Genevieve Staines — Synthetic Pomp Precinct
Ryan Renshaw Gallery, Brisbane
May 30 – June 23 2012
The digital photographs constituting Genevieve Staines’ Brisbane Synthetic Pomp Precinct are begging in quiet desperation for your validation as global destinations. Unfortunately, it’s no secret that these must-see hopefuls fall short of making ‘the list’. In each print, it is obvious they haven’t quite perfected the juxtaposition of luxury consumer items utilised in gritty urban venues as successfully as the Milans, Berlins and Londons they aspire to be. Instead, the pristine, production-line commodities sit in awkward suspension over their dilapidated backdrops in an almost pathetic attempt at chic. Welcome to Brisbane – it’s ‘not quite’ anywhere else in the world but it’s definitely aspiring to be. Staines’ light-hearted images mimic the well-worn, but unsupported, sentiment rattled off at cultural venues (such as this one!) about Brisbane being a complete cultural backwater – a purgatory for white, middle class youth.
But simply disregarding these photos as ironic jabs at our home town would be to underestimate their complexity. These are sumptuous, appealing images. Staines’ saturation of colour and her ability to frame and construct her chosen environments result in an impressively aesthetic finished product, imbued with confounding beauty and painful irony. We want to look at these places even if we certainly don’t wish to visit them. So how are these prints positioning us to think about Brisbane as a city attempting to gentrify itself into the paradox of a ‘unique global’ destination? With seamless fluidity, Staines’ digital prints connect everything that is wrong and absurd with gentrification to our deepest-held consumer impulses.
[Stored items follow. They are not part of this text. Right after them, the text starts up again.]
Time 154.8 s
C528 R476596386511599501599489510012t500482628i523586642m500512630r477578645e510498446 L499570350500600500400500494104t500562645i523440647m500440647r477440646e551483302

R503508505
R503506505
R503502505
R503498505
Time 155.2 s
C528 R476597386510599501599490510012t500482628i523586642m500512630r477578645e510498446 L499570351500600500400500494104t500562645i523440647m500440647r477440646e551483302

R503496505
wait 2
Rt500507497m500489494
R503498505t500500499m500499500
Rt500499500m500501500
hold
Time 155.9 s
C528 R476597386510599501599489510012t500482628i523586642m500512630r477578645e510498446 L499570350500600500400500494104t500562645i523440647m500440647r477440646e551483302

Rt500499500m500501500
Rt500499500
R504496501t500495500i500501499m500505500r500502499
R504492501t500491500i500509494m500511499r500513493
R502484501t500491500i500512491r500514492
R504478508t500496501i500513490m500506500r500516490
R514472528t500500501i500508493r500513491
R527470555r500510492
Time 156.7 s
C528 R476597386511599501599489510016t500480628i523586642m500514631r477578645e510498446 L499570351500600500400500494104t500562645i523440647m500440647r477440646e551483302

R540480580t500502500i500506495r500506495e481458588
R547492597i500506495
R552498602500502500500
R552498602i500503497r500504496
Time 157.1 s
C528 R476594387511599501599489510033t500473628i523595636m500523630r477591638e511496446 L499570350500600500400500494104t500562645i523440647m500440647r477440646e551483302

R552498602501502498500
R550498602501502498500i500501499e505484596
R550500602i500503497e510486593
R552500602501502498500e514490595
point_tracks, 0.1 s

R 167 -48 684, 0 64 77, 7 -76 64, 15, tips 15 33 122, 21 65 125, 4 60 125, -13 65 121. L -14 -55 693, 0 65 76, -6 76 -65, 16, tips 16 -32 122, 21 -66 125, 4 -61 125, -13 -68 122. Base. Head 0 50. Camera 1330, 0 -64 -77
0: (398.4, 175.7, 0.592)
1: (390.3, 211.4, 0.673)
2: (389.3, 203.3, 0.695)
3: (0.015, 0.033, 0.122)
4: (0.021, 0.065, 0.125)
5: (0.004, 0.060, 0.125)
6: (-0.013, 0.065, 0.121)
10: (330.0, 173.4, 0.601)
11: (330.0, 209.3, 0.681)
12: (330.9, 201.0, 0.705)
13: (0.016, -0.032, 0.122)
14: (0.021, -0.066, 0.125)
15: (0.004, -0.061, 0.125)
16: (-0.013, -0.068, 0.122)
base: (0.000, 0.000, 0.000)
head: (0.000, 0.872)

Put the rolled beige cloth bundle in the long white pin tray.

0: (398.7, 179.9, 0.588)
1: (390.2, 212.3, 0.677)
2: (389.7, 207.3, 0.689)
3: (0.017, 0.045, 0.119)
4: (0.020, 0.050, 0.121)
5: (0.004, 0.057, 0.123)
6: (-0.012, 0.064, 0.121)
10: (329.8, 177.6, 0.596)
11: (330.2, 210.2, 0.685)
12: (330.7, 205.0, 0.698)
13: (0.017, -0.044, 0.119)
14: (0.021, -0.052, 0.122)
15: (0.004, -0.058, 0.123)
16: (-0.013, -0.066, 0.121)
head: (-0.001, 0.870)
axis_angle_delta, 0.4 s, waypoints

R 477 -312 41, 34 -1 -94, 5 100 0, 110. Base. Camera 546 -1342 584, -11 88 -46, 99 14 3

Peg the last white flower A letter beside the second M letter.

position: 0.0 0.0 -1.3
If neo-liberal globalisation renders international cities homogeneous zones that are essentially indifferent from each other, then surely Brisbane’s identity crisis is shared by locations the world over. But with a burgeoning population coupled with sheer desperation to compete with the rest of the Australian east coast, you cannot find a better example of gentrification’s paradox. I’m thinking particularly of the Campbell Newman’s signature project as Lord Mayor – the not quite Federation Square that is King George Square. When walking through the mixture of concrete, inset three-tone lights and plasma TV screens I cannot help but think that oxygen bars in back alleys and DJ booths in dirt trenches cannot be such a distant future … and that future will be named the Brisbane Synthetic Pomp Precinct.